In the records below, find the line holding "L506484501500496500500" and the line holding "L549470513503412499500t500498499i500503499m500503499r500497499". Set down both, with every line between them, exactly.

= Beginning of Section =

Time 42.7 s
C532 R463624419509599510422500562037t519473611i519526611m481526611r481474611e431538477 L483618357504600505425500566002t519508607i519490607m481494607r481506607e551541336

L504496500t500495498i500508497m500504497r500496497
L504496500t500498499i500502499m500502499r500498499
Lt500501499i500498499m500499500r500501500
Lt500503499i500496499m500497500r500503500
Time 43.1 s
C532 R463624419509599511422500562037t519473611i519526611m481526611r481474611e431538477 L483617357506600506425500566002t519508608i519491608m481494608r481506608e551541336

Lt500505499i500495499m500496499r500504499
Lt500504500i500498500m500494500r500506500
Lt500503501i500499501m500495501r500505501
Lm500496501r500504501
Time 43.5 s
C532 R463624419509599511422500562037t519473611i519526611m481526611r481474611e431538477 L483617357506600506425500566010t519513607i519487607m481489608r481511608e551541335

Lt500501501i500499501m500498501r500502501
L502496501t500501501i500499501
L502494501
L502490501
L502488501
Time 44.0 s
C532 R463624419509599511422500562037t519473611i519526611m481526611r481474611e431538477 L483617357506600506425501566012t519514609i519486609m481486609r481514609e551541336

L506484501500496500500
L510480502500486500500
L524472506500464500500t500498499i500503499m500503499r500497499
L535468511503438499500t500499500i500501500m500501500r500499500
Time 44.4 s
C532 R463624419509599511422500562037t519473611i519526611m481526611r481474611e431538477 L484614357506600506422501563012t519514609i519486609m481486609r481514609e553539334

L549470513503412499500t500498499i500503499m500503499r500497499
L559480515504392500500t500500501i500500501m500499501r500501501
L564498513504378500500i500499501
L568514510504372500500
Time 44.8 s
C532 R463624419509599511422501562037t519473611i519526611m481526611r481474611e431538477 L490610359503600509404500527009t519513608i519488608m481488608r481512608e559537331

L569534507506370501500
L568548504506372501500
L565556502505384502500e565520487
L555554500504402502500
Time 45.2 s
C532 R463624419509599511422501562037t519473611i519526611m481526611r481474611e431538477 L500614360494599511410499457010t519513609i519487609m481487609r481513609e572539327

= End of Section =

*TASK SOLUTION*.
L506484501500496500500
L510480502500486500500
L524472506500464500500t500498499i500503499m500503499r500497499
L535468511503438499500t500499500i500501500m500501500r500499500
Time 44.4 s
C532 R463624419509599511422500562037t519473611i519526611m481526611r481474611e431538477 L484614357506600506422501563012t519514609i519486609m481486609r481514609e553539334

L549470513503412499500t500498499i500503499m500503499r500497499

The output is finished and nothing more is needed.